11. Finish the Strang lectures.

Further statistics and machine learning
- Programming for Computations - Python: A Gentle Introduction to Numerical Simulations with Python 3.6. Very nice introduction to computational methods using Python, including numerical methods for integration and differential equations.
- Principal Component Analysis (PCA): e.g., chapter 15 in Shalizi's Advanced Data Analysis from an Elementary Point of View. PCA is used a lot inside other methods and serves as an examplar of dimension reduction in general.
- The Elements of Statistical Learning by Hastie, Tibshirani and Friedman. This isn't particularly accessibly written (although that's all relative! but let's say it won't handhold and will assume foreknowledge or willingness to look up further information) but it's the Bible of machine learning - I recognized a lot of the book in other texts on machine learning after reading it. I just read this through for the concepts and used relevant parts for reference when working in detail on something.
- Sutton & Barto's Reinforcement Learning. The Bible of reinforcement learning, working up to, e.g., actor-critic models.
Continued maths
- Probability and Measure by Billingsley. One I just skim-read versus doing exercises, but even that's worth it to see what the fuss is about and to not be intimidated by talk about "sigma algebras".
- Mendelson's Introduction to Topology. Maybe beyond what's strictly needed for basic data analysis purposes so more for general interest and a foundation for getting into more advanced maths, but I thought this was an amazingly well-written book, especially the didactic thought that clearly went into exercises (the very last chapter maybe a little spottier).

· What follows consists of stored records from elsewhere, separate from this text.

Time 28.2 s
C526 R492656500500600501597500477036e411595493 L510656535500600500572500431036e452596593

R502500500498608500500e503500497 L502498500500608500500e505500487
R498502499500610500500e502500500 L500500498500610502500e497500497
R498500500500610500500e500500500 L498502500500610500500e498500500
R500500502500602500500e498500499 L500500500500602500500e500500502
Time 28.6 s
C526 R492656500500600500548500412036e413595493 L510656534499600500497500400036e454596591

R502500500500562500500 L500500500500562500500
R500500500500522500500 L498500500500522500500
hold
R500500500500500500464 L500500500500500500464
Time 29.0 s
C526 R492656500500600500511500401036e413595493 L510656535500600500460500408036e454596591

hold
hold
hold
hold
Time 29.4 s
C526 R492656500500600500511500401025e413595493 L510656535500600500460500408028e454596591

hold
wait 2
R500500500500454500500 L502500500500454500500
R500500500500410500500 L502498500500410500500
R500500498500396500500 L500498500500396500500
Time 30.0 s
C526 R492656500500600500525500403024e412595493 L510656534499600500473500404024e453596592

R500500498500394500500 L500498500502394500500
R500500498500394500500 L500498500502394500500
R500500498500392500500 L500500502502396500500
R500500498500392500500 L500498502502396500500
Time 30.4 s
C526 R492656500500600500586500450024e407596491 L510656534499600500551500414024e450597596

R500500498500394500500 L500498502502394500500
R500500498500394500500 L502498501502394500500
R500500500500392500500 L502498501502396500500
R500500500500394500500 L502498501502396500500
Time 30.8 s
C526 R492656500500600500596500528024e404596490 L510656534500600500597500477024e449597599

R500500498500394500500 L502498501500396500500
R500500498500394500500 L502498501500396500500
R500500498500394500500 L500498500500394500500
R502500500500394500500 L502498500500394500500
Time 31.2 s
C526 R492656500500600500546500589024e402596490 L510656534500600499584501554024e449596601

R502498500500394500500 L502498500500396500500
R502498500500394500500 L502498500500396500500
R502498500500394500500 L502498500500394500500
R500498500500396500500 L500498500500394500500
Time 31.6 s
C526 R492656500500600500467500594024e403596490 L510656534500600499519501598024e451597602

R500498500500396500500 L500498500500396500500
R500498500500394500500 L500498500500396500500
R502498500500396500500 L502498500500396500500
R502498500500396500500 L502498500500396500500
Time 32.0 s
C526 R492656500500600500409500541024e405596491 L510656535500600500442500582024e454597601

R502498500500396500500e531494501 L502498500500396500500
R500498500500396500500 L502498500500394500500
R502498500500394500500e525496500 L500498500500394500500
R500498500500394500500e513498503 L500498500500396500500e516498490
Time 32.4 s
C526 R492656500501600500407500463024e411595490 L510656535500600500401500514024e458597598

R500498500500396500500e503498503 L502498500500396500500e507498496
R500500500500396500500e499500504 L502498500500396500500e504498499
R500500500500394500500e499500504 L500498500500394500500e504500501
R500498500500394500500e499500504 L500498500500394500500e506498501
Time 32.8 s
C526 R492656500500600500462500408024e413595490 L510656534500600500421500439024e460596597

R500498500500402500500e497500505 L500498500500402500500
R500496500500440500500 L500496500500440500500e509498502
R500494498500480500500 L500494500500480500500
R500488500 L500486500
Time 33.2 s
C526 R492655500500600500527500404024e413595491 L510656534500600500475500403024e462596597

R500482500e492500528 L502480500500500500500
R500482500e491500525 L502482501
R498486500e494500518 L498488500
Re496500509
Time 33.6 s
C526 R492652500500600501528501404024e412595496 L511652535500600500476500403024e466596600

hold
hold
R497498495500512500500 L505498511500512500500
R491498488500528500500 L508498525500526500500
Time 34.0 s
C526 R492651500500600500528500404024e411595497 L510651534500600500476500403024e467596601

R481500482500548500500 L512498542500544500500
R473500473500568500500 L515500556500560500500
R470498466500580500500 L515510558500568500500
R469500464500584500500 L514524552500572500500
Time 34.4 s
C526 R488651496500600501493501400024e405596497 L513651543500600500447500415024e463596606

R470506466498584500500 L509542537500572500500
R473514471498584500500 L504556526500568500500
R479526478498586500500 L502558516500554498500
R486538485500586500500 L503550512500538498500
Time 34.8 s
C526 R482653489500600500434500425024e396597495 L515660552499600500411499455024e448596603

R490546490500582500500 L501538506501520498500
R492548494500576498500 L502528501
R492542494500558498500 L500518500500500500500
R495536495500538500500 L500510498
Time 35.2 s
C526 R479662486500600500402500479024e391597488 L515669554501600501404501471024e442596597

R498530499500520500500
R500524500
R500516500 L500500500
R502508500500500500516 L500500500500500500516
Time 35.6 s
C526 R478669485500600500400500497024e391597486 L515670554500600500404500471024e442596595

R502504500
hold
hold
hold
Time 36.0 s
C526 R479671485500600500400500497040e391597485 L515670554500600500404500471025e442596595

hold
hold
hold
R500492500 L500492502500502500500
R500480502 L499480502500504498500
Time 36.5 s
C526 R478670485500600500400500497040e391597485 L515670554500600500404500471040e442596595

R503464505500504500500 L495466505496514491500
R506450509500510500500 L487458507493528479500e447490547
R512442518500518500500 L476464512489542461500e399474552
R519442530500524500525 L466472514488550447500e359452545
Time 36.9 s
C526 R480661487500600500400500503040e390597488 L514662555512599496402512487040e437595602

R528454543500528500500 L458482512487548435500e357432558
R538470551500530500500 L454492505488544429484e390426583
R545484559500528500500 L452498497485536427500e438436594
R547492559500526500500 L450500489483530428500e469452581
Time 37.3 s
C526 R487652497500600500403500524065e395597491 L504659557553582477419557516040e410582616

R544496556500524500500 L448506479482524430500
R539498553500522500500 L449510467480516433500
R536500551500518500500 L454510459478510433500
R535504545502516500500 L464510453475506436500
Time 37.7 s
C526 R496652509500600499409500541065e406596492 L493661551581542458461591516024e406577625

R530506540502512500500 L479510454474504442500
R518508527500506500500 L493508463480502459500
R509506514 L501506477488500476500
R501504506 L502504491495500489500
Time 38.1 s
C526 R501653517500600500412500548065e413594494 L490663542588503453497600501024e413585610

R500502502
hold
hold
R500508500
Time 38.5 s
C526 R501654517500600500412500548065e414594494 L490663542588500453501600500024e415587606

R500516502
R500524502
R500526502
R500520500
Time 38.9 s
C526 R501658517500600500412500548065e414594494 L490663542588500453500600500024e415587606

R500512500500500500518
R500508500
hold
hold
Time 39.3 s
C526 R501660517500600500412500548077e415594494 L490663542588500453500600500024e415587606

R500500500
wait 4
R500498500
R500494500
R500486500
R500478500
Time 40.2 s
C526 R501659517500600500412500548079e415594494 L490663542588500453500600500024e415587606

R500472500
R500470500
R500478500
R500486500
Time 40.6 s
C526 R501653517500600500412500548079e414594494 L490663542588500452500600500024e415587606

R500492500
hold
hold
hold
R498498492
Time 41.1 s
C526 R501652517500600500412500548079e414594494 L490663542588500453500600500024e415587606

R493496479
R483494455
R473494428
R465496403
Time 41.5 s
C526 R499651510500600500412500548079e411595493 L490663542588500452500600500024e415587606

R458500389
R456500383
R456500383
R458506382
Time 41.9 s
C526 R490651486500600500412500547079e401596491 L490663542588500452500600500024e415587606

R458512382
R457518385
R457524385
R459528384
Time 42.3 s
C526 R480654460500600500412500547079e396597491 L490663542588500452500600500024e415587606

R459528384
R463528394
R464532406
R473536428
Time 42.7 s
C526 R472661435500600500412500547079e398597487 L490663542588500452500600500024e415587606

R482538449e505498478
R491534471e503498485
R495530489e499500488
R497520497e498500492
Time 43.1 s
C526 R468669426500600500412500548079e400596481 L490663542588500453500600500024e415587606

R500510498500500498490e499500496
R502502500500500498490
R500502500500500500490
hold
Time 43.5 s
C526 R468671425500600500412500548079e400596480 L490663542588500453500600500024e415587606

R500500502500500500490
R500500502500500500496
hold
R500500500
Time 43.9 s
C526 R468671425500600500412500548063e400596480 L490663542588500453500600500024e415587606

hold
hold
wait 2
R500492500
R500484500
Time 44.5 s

It covers ideas about the "skin" connecting elements of sets to turn them into spaces with a concept of nearness; lots of vaguely familiar concepts get fully explained. (For awareness, based on reviews I read the specific terminology is dated.)
- An introduction to the very basics of number theory: Jones and Jones' Elementary Number Theory, chapters 1 through 3. This is included here mainly for completeness and since it could pop up in exercises in other books as expected knowledge.
- Spivak's Calculus. This is one you might want to read at some point but only when you're ready for it (I found it had a kind of didactic landmines in it) - basically when you've already done "normal" calculus courses but now want everything to be really solidly mathematically grounded, and won't get sabotaged by questionable sections.
- Edward's Advanced Calculus: A Differential Forms Approach. At the time of writing I've just started this, but it's yet another pre-21st century gem so far in actually properly explaining stuff (especially demystifying the symbols around differentials forms and integrals, so the maths you apparently need for flows and forcefields in arbitrary shapes), so I wanted to mention it.